NUSA AKSARA — Lady Gaga kembali mengejutkan publik. Penyanyi dan aktris pemenang Oscar itu secara resmi merilis teaser film dokumenter berjudul The Last Joker, yang mengupas proses transformasi ekstremnya saat memerankan Harley Quinn dalam film Joker: Folie à Deux.
Dokumenter ini digadang-gadang akan menampilkan sisi paling gelap dari perjalanan kreatif Gaga. Dimulai dari tekanan psikologis, metode akting ekstrem, hingga dampaknya terhadap kesehatan mentalnya selama proses syuting.
Di Balik Senyum Harley Quinn
Dalam teaser berdurasi singkat yang dirilis di media sosialnya, Gaga tampak duduk sendirian di ruang ganti, dengan riasan Harley Quinn yang mulai luntur.
“Ada bagian dari diriku yang tidak pernah kembali setelah peran ini,” ucap Gaga dalam potongan narasi teaser tersebut.
Pernyataan ini langsung memicu diskusi luas di kalangan penggemar dan kritikus film. Banyak yang menilai The Last Joker bukan sekadar dokumenter promosi, melainkan pengakuan personal tentang harga mahal yang harus dibayar demi peran ikonik.
Method Acting dan Harga Kesehatan Mental
Lady Gaga dikenal sebagai penganut method acting, pendekatan akting di mana aktor benar-benar “hidup” sebagai karakter, bahkan di luar kamera. Pendekatan ini sebelumnya juga ia terapkan saat memerankan Ally dalam A Star Is Born dan Patrizia Reggiani di House of Gucci.
Namun, untuk Harley Quinn, intensitasnya disebut jauh lebih ekstrem.

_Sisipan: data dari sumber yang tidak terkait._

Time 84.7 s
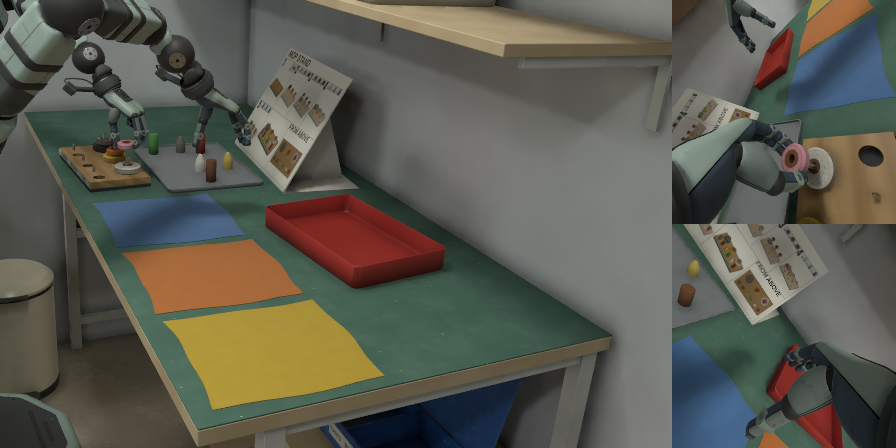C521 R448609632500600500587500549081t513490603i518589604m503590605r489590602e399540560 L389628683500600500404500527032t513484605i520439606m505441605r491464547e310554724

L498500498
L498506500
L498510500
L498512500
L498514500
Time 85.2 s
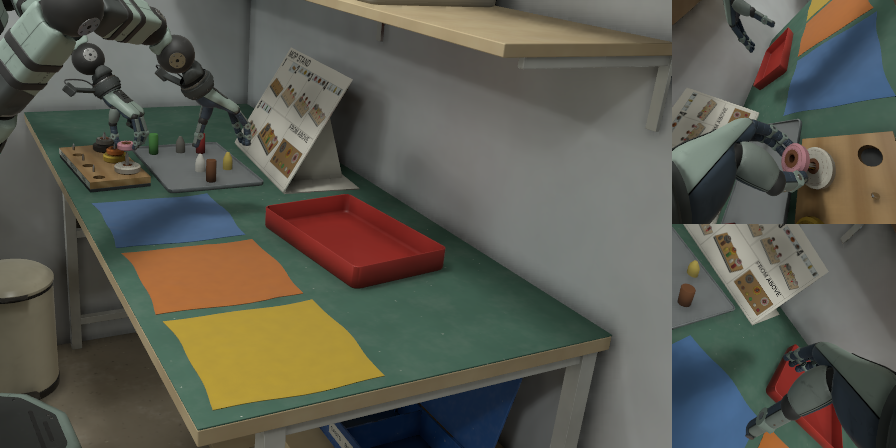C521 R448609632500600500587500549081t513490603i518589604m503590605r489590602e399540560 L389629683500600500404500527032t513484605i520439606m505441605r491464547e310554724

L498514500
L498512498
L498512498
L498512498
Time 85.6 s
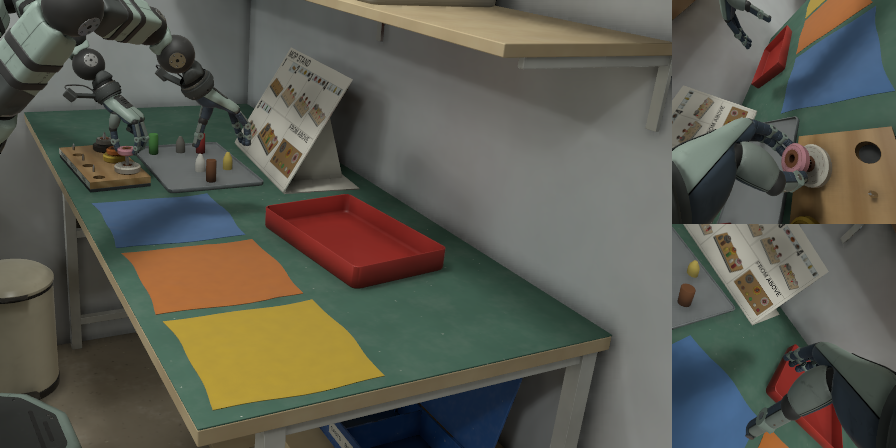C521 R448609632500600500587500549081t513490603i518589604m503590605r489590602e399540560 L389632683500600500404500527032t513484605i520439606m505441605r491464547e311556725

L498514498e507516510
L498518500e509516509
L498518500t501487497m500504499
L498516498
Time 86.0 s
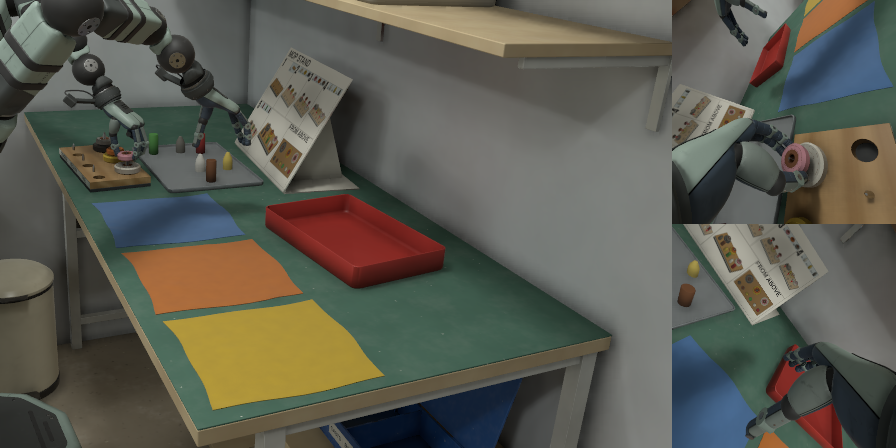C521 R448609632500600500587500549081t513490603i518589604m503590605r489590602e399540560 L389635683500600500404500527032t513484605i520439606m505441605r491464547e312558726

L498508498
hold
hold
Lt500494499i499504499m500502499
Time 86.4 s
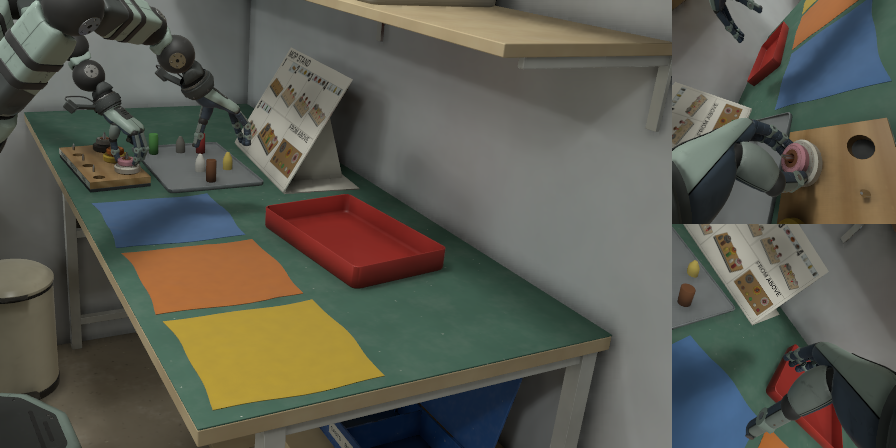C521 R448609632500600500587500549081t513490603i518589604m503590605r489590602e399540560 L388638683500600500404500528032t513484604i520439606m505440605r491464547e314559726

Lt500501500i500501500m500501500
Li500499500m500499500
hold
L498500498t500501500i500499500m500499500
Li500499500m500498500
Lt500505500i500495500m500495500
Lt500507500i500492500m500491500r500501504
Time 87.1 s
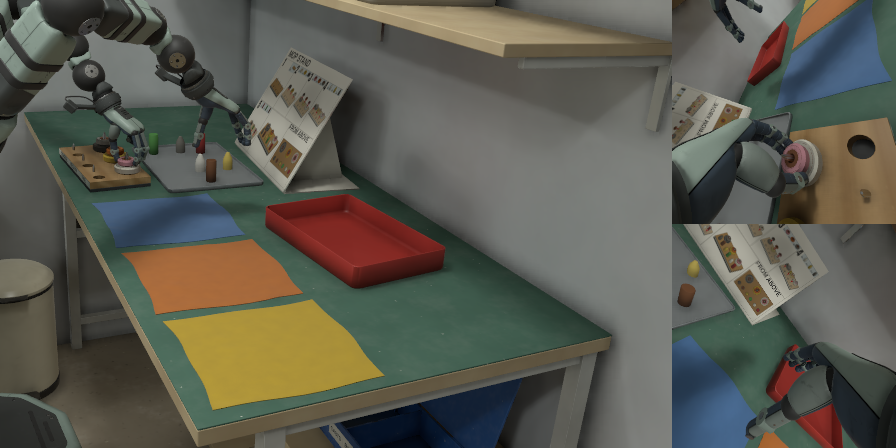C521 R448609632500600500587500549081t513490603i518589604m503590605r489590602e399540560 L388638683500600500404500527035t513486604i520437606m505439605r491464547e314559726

Sutradara Joker: Folie à Deux, Todd Phillips, sebelumnya sempat menyinggung dedikasi Gaga.
“Gaga tidak sekadar memerankan Harley. Ia menjadi Harley. Dan itu bukan proses yang mudah,” ujar Phillips dalam wawancara promosi film.
Dokumenter ini diyakini akan membuka diskusi penting tentang batas antara seni dan kesehatan mental, terutama bagi aktor kelas atas yang mengejar keautentikan emosional.
Bukan Pertama Kali Gaga Bicara Soal Luka Batin
Isu kesehatan mental bukan hal baru bagi Lady Gaga. Ia secara terbuka pernah membahas pengalaman trauma dan depresi, termasuk dalam film dokumenter Gaga: Five Foot Two (2017).
Namun The Last Joker disebut-sebut akan menjadi proyek paling personalnya sejauh ini—karena menyentuh proses kehilangan identitas diri demi karakter fiktif.
“Saya mencintai seni, tapi saya juga belajar bahwa saya harus mencintai diri saya sendiri,” kata Gaga dalam cuplikan lain dokumenter tersebut.
Seni, Popularitas, dan Batas yang Kabur
Di tengah industri hiburan yang terus menuntut performa maksimal, dokumenter ini dinilai sebagai refleksi jujur tentang sisi kelam method acting. Sesuatu hal yang kerap dipuja, namun jarang dibicarakan dampaknya.
The Last Joker bukan hanya tentang Harley Quinn, melainkan tentang Lady Gaga sebagai manusia, yang berani membuka luka demi sebuah kejujuran artistik. Dokumenter ini dijadwalkan tayang dalam waktu dekat, menyusul perilisan Joker: Folie à Deux di bioskop global.